A great alternative to your typical overhead garage door is a sliding garage door. They are similar to barn or warehouse doors in that, like their name suggests, they slide open instead of being lifted by a drive system. Just like your typical garage door though, they come in a variety of styles and can be manual or automatic. And just like other doors, installing them should be performed with the greatest care. If you’re not sure if you can aptly perform this yourself, I suggest you employ the expertise of a professional. That said, if you’re a decently experienced do it yourself person and have a good amount of mechanical inclination, this shouldn’t be very difficult.
To perform this task, you’ll need the following:
A sliding garage door
A track for the door
The attachment hardware
A drill (with Chamberlain Garage Door Opener drill bits)
The instructions to your new garage door unit
And, preferably, a helper
When you’re doing any kind of home improvement or repair work, it’s important to have all of your tools on hand and ready to use. Professionals are able to complete their work in a timely manner not only because of their knowledge and experience, but because they have the proper tools and utilize those tools.
The first thing you want to do when installing a sliding garage door is to line up the track. Put the top track across the top of the garage door opening. Some systems require a specific height that they need to be amounted above the opening while others are mounted directly on the opening. Consult your instructions for the proper placement of the top track. Either way, once you have it in position, use a level to make sure that it is straight. Once the track has been straightened, use your pencil to mark the holes where the pilot holes need to be drilled. Now set the top track aside and repeat this process for the bottom track. Use your measuring tape to make sure that the top and bottom track are aligned evenly.
Once you’re confident that you know where you’re going to be drilling, go ahead and drill the pilot holes for the screws that will mount your tracks. If you have to drill into concrete or other stone, make sure that you are using a masonry drill bit and that you use concrete anchors that will secure the screws in place.
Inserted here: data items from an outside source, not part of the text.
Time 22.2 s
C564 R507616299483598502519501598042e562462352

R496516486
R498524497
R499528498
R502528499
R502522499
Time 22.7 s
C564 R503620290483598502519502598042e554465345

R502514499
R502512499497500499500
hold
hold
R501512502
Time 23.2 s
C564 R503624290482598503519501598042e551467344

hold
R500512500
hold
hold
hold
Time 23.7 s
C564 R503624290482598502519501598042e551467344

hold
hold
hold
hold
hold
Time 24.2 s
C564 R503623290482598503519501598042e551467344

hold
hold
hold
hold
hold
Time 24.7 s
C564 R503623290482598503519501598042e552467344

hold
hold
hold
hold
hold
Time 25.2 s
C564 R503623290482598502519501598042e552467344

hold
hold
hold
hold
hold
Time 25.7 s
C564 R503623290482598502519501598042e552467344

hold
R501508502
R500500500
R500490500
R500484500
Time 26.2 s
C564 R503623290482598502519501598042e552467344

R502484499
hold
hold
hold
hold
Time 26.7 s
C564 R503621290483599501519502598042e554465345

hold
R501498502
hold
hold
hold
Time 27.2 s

Now that all of your pilot holes are drilled, we can begin mounting the track. Most garage door units will come with the necessary screws, but if you have to provide them yourself, or the ones that came with it look shoddy, make sure you’re using at least 2 inch long bolts or wood screws. They need to be heavy-duty galvanized steel to ensure they don’t break under the pressure of consistent use. Now move your track into position. This is the part where you’d want to have a helper. While holding the track in place, place a couple of drops of wood glue into each hole before installing the bolts or wood screws. This will ensure a tight, stable fit. Don’t worry about getting the glue all throughout the hole because it will filter through the threads in the screw and be evenly distributed that way. Again, repeat this process for the other track.
Some, but not all, sliding garage door systems have vertical tracks to make the frame even stronger. If your door does have these tracks, follow the same procedure to install them.
Once your entire track has been put into place, vertical tracks or not, it’s time to install the actual garage door. Sliding garage doors are typically made for two doors to slide behind each other. So, just lift the door and align it on the track. This is the other part that would deserve a helper. Garage doors are notoriously heavy, so lifting them is no easy task. Some sliding garage doors are similar to overhead doors in that they Commercial Garage Door Bottom Bracket are sectional. In this case, you would place the “bottom” piece, or the section that doesn’t have hinge attachments on one side, on the track first. One by one, move them into place and install the hinges to connect the sections. Once your door is on, consult your instructional manual for how to install the stopping mechanisms on the tracks themselves. Some tracks have these mechanisms built-in, and most vary from door to door.